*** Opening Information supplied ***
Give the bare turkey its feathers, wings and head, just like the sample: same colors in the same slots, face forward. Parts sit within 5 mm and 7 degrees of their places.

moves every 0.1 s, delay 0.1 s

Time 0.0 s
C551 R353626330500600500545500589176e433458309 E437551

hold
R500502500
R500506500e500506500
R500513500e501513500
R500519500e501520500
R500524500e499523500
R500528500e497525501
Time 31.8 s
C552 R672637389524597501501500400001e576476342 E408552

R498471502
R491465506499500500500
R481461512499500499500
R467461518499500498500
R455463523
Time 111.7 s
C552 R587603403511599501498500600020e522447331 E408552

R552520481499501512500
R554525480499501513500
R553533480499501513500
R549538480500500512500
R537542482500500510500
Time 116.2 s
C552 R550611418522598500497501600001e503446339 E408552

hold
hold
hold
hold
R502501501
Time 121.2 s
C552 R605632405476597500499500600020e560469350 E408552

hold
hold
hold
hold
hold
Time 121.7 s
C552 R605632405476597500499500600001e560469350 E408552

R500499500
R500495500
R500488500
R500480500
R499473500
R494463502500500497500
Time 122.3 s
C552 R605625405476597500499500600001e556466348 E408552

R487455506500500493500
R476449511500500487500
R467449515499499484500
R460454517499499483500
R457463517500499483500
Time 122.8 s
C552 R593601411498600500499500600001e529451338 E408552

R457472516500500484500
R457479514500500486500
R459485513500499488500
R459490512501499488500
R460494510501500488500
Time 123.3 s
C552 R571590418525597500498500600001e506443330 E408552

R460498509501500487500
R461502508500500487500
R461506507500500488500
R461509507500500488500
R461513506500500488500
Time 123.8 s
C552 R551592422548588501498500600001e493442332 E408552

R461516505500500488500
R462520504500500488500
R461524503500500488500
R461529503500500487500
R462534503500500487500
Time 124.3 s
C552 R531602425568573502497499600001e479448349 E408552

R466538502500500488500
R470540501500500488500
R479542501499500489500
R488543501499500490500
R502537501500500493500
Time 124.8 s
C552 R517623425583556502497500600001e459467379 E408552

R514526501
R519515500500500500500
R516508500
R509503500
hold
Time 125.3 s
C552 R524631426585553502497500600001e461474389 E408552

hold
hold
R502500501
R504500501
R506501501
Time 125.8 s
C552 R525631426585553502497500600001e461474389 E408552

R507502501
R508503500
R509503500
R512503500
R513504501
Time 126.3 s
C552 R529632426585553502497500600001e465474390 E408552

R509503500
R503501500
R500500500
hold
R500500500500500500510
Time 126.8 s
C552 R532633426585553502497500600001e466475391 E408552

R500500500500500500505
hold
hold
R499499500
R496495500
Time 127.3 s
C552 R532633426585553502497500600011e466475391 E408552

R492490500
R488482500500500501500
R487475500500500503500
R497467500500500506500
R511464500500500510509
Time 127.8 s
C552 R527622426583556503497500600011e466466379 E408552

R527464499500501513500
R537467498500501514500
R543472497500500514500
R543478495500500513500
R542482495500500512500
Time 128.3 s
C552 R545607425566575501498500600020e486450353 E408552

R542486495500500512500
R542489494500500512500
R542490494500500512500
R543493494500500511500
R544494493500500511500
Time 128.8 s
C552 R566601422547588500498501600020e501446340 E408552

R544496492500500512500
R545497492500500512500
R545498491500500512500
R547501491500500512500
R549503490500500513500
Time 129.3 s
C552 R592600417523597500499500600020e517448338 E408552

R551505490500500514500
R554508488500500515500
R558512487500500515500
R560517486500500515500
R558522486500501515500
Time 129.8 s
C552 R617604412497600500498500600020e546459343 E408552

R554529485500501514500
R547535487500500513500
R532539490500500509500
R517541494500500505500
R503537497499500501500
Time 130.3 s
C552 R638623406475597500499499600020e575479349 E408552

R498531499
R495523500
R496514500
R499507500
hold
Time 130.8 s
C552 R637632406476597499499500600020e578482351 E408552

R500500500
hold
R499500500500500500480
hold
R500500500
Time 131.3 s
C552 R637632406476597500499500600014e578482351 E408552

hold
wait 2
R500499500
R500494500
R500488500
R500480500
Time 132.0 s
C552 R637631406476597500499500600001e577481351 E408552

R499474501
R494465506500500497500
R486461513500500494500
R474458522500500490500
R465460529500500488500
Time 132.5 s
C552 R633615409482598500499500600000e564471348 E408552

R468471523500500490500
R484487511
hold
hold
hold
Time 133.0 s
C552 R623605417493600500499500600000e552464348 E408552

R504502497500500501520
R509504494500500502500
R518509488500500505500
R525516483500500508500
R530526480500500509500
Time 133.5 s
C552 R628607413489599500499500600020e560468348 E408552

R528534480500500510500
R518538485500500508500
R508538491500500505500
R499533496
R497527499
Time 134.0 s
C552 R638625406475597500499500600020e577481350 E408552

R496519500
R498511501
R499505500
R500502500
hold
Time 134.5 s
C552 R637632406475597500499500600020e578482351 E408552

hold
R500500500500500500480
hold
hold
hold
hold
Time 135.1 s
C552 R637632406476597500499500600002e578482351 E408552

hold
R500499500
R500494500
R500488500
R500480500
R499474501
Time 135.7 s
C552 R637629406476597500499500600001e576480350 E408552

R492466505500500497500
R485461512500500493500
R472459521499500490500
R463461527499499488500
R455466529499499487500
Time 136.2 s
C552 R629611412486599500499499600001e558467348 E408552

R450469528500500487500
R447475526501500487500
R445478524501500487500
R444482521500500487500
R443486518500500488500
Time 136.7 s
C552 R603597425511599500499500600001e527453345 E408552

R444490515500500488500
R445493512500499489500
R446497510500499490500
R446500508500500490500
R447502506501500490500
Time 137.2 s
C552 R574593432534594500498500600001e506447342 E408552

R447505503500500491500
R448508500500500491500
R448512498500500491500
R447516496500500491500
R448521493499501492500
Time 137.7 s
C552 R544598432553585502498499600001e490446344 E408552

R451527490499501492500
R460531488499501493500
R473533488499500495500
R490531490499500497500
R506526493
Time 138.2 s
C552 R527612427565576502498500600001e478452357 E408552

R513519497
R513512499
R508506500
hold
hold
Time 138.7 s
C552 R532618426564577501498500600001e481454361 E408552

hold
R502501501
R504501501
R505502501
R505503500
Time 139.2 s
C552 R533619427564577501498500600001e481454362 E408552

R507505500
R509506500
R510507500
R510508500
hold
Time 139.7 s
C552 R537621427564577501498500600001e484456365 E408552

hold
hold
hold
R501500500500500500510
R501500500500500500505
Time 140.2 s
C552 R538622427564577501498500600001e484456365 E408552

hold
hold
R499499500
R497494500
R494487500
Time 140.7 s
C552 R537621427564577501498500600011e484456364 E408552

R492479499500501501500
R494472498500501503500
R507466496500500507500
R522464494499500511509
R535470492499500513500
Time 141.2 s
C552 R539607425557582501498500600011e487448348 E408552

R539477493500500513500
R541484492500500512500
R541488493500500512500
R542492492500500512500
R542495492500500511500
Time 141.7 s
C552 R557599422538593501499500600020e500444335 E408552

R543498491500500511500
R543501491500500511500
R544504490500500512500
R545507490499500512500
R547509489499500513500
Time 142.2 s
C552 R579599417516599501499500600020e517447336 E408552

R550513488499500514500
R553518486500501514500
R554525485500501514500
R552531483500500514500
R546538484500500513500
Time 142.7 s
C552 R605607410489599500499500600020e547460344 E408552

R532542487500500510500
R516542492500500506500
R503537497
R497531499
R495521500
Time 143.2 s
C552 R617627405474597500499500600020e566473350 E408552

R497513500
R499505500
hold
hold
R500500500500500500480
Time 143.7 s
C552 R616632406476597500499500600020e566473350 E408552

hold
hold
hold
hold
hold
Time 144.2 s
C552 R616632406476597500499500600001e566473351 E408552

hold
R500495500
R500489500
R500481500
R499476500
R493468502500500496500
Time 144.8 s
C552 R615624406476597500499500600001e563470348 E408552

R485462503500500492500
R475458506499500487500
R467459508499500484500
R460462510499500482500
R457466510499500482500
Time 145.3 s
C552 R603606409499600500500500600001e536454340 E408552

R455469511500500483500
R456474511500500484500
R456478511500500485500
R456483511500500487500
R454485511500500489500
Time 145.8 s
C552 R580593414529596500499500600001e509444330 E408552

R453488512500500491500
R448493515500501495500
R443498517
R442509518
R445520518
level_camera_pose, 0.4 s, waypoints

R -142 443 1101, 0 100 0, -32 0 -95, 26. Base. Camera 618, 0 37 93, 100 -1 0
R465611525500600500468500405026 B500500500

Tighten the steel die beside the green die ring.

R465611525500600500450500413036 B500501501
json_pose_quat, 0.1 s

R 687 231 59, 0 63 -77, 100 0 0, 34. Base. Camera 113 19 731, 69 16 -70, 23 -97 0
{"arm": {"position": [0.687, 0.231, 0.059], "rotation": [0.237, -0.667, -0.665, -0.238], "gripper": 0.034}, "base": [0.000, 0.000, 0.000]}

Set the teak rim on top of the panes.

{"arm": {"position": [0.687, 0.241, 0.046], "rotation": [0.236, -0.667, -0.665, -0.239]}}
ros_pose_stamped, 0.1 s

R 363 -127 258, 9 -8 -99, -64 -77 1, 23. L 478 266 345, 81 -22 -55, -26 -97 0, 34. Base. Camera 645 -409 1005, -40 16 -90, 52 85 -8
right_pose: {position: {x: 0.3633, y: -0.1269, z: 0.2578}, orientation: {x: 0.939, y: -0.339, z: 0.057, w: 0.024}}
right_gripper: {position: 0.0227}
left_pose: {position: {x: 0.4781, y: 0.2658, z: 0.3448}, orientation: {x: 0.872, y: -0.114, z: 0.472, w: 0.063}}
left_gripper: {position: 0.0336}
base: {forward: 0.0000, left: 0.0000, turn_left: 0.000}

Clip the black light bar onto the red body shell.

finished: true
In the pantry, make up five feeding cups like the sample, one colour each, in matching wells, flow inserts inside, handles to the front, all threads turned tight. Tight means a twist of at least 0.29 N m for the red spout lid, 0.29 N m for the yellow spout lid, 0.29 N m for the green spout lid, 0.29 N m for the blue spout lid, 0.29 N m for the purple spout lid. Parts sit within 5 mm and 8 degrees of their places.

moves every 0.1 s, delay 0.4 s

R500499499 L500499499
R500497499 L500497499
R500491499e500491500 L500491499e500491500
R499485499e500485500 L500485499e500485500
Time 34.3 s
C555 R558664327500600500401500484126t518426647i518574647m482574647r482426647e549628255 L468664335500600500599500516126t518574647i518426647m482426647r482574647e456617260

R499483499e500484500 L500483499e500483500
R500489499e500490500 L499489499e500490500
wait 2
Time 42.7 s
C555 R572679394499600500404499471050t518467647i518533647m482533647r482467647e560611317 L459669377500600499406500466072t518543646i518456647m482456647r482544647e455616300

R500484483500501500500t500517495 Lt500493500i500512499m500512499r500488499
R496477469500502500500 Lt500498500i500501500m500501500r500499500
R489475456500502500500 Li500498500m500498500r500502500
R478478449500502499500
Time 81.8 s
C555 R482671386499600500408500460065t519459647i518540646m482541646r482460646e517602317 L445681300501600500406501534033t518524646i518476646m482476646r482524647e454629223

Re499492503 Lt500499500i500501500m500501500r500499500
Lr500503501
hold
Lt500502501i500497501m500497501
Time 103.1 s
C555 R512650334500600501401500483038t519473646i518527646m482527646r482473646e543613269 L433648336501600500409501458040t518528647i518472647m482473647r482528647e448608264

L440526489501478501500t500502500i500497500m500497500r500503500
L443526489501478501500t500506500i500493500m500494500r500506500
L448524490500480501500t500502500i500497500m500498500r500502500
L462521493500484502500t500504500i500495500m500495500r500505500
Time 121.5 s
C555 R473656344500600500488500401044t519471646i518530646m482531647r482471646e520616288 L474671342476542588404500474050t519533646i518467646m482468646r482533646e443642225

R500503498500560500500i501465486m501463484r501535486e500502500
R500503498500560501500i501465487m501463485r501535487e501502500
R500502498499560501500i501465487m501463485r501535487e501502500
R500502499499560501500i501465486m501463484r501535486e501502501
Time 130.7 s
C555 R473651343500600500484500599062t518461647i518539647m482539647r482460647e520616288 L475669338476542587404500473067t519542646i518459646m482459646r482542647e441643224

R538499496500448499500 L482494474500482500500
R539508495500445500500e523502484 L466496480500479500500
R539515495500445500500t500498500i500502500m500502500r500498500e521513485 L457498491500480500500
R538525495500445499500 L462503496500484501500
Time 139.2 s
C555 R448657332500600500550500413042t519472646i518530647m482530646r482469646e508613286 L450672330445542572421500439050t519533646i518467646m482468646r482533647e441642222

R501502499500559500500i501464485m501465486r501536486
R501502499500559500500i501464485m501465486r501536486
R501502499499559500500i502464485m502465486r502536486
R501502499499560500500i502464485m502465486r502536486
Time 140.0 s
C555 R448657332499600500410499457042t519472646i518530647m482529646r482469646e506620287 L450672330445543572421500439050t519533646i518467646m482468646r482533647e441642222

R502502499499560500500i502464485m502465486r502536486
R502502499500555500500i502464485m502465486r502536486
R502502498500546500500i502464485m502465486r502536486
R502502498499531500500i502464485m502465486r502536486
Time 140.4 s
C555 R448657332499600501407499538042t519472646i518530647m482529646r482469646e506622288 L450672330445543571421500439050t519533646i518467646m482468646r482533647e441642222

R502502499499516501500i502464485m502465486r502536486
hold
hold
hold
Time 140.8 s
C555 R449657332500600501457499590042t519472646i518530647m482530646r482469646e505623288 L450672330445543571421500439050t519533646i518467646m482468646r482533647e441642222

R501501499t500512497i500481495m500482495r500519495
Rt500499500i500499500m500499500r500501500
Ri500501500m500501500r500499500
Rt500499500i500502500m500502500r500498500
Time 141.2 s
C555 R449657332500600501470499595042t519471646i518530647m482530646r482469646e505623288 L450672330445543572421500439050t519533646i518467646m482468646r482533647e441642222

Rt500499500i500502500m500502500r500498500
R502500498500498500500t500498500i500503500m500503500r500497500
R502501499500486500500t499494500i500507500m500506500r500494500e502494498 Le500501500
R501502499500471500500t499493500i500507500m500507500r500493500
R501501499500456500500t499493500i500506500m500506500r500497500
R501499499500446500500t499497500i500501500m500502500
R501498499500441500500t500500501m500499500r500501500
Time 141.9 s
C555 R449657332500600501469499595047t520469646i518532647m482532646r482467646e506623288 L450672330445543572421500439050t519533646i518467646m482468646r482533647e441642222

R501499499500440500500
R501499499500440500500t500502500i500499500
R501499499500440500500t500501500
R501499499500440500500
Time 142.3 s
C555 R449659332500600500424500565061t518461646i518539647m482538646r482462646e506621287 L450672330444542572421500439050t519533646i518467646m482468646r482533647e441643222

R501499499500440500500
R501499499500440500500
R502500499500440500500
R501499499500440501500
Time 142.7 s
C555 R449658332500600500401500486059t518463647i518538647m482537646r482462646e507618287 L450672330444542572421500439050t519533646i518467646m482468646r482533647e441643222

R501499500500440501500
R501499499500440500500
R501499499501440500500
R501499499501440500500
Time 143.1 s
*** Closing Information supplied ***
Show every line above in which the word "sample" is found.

Give the bare turkey its feathers, wings and head, just like the sample: same colors in the same slots, face forward. Parts sit within 5 mm and 7 degrees of their places.
In the pantry, make up five feeding cups like the sample, one colour each, in matching wells, flow inserts inside, handles to the front, all threads turned tight. Tight means a twist of at least 0.29 N m for the red spout lid, 0.29 N m for the yellow spout lid, 0.29 N m for the green spout lid, 0.29 N m for the blue spout lid, 0.29 N m for the purple spout lid. Parts sit within 5 mm and 8 degrees of their places.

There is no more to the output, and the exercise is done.